Résumé de la décision
La décision concerne un recours en cassation du centre de gestion de la fonction publique territoriale du Territoire de Belfort contre un arrêt de la cour administrative d'appel de Nancy qui avait annulé un jugement du tribunal administratif de Besançon, rejetant les conclusions de M. A... B... visant à contester son licenciement disciplinaire. M. B... avait été licencié à cause de la divulgation sur des réseaux sociaux d'informations sensibles concernant l'organisation de la police municipale, en violation de son obligation de discrétion professionnelle. Le Conseil d'État a finalement annulé l'arrêt de la cour d'appel en considérant que M. B... avait effectivement commis un manquement à ses obligations professionnelles.
Arguments pertinents
1. Violation de la Discrétion Professionnelle : Le Conseil d'État a affirmé que M. B... avait diffusé des informations détaillées sur la police municipale accessible via un blog et des réseaux sociaux, « en faisant, en outre, systématiquement usage de l'écusson de la police municipale ». Cela était de nature à compromettre les dispositifs de sécurité de la police municipale.
2. Inexactitude de l'Appréciation de la Cour d'Appel : La cour administrative d'appel de Nancy a mal qualifié les faits en jugeant que M. B... n'avait pas violé son obligation de discrétion professionnelle. Le Conseil d'État a rectifié cette évaluation, soulignant que les éléments diffusés étaient effectivement sensibles et justifiaient le licenciement.
3. Renvoi de l'Affaire : En conséquence, le Conseil d'État a décidé de renvoyer l'affaire à la cour administrative d'appel de Nancy pour qu’elle se prononce à nouveau sur le fond.

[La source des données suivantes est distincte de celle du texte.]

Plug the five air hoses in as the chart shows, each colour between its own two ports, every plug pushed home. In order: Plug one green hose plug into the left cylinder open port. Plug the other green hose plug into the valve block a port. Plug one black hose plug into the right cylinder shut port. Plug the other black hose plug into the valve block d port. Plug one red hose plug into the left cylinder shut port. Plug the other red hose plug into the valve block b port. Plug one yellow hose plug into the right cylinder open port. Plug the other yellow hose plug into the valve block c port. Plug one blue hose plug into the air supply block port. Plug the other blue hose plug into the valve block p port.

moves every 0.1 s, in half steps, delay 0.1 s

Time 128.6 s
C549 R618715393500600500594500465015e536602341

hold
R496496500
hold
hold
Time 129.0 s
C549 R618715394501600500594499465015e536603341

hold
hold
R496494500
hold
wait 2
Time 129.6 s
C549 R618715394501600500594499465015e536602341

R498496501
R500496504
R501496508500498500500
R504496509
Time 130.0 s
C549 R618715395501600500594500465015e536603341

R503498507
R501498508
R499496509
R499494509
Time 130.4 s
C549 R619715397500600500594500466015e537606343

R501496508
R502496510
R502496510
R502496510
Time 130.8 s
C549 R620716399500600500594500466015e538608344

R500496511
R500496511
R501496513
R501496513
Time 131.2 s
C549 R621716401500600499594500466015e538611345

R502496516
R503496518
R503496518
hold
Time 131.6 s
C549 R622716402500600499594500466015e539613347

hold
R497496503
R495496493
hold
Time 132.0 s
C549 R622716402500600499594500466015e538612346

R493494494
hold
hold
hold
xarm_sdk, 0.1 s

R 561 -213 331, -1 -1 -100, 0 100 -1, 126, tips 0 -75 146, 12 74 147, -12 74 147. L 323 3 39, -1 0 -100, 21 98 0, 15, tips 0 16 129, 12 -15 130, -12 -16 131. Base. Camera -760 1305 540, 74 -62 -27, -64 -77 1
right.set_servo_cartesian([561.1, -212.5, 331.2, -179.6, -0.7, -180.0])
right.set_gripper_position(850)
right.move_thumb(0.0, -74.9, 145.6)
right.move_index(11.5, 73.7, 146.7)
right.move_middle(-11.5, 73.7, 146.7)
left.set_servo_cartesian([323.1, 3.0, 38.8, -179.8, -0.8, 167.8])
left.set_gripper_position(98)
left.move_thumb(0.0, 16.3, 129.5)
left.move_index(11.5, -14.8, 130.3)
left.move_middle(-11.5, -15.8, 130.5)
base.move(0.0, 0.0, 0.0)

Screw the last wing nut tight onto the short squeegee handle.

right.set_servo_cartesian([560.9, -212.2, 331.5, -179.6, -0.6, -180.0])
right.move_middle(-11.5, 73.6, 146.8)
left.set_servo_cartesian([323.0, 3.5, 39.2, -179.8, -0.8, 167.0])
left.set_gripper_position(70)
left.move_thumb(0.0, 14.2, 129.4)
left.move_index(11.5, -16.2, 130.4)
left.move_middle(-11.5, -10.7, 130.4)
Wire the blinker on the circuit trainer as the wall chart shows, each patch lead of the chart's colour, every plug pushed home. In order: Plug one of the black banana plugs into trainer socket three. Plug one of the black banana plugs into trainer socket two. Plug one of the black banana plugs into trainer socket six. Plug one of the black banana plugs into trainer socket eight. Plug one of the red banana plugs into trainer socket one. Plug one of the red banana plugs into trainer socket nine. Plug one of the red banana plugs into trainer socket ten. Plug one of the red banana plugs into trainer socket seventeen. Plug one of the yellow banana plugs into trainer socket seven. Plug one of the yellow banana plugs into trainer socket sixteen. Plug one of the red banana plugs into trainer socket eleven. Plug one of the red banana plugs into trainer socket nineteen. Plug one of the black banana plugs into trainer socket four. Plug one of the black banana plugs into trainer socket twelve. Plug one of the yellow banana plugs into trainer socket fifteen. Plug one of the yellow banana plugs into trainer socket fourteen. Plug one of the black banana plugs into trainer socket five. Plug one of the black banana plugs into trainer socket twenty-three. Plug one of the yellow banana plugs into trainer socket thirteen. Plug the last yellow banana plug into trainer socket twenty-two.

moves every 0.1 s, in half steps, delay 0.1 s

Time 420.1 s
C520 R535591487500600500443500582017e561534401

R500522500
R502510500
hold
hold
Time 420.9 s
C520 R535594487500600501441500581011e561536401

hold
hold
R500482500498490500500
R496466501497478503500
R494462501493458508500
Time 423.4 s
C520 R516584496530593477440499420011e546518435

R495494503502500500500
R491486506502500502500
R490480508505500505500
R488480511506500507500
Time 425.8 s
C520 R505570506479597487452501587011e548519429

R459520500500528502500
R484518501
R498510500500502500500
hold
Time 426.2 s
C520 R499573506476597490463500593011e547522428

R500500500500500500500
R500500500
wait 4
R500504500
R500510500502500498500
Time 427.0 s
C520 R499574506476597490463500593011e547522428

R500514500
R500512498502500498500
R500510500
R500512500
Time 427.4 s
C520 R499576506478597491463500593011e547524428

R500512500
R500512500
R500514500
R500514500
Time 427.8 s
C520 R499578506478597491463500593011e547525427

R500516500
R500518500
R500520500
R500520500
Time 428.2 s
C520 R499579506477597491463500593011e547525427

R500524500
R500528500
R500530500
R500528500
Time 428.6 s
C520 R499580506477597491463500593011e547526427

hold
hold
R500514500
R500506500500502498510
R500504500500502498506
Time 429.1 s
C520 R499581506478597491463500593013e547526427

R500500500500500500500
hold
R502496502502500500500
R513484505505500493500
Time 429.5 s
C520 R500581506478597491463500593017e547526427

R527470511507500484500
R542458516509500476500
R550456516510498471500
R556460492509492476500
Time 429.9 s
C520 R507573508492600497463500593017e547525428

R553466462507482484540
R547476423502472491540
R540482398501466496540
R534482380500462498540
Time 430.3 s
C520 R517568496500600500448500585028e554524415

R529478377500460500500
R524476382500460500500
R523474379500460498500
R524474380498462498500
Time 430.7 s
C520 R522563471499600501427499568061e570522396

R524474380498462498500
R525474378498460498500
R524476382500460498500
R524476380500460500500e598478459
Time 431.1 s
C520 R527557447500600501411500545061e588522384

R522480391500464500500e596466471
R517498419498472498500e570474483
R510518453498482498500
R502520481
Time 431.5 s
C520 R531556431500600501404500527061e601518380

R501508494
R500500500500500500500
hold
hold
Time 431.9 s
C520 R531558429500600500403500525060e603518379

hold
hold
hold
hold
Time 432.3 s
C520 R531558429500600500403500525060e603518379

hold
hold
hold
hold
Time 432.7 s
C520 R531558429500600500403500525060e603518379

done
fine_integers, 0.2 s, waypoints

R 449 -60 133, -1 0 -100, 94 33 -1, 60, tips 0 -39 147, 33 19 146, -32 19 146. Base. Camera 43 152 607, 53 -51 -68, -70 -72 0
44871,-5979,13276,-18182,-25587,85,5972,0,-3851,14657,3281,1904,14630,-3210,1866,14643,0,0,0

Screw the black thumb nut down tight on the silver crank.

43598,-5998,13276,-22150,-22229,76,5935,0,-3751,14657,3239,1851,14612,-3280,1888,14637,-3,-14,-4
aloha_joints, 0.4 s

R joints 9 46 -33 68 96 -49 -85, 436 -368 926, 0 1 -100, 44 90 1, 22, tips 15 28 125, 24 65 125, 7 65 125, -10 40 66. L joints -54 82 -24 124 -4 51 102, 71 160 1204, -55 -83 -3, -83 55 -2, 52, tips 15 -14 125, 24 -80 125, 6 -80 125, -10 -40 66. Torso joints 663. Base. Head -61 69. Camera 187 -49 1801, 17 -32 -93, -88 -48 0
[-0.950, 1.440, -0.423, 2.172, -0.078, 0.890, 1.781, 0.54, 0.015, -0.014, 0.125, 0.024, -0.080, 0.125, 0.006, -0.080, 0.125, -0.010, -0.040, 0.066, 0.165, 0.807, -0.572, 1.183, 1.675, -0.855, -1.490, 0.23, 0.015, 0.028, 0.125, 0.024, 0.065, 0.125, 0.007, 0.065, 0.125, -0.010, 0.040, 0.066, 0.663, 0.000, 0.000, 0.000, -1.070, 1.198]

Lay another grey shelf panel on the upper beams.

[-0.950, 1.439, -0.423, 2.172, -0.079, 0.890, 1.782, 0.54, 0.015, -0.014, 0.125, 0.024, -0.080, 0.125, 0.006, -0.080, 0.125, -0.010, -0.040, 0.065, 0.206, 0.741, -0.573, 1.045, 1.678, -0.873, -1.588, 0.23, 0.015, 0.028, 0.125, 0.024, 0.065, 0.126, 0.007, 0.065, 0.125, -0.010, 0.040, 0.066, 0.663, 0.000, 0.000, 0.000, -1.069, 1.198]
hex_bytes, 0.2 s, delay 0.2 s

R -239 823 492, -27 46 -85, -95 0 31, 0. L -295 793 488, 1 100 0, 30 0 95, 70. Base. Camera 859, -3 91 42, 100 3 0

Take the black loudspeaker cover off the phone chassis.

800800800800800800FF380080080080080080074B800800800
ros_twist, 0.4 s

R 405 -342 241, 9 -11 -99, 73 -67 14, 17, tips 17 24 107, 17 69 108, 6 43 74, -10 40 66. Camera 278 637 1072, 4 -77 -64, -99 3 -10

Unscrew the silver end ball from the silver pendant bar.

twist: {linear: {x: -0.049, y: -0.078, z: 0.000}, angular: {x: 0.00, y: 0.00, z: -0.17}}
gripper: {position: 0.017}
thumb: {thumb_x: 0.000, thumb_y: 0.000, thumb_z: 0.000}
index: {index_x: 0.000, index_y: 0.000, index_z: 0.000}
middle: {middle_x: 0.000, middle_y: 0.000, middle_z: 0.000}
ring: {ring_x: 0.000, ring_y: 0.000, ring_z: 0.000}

Interprétations et citations légales
1. Obligation de Discrétion : La décision évoque l’article 26 de la loi n° 83-634 du 13 juillet 1983 portant droits et obligations des fonctionnaires, qui stipule : « Les fonctionnaires doivent faire preuve de discrétion professionnelle pour tous les faits, informations ou documents dont ils ont connaissance dans l’exercice ou à l’occasion de l’exercice de leurs fonctions ». Cela établit un cadre légal clair pour évaluer le comportement des agents publics vis-à-vis de la divulgation d'informations sensibles.
2. Application du Code de Justice Administrative : La décision mentionne également l'article L. 761-1 du code de justice administrative, qui traite des frais de justice. Le Conseil d'État a jugé qu'il n'était pas nécessaire de mettre à la charge de M. B... la somme demandée par le centre de gestion au titre de cet article, ce qui montre une protection de l'agent face à des procédures jugées abusives dans le contexte de son licenciement.
3. Pouvoir d'Interprétation des Faits : La décision met en lumière le pouvoir du juge administratif de requalifier les faits soumis à son appréciation, en se basant sur les preuves documentaires fournies lors de la procédure. En ce sens, le Conseil d'État a exercé un contrôle sur l'interprétation nécessaire des règles de droit en rapport avec les obligations professionnelles des fonctionnaires, renforçant ainsi le principe de la responsabilité disciplinaire.
Cette analyse souligne les principes de légalité et de protection des données sensibles concernant les agents publics, tout en stipulant les conséquences juridiques de la violation de ces obligations.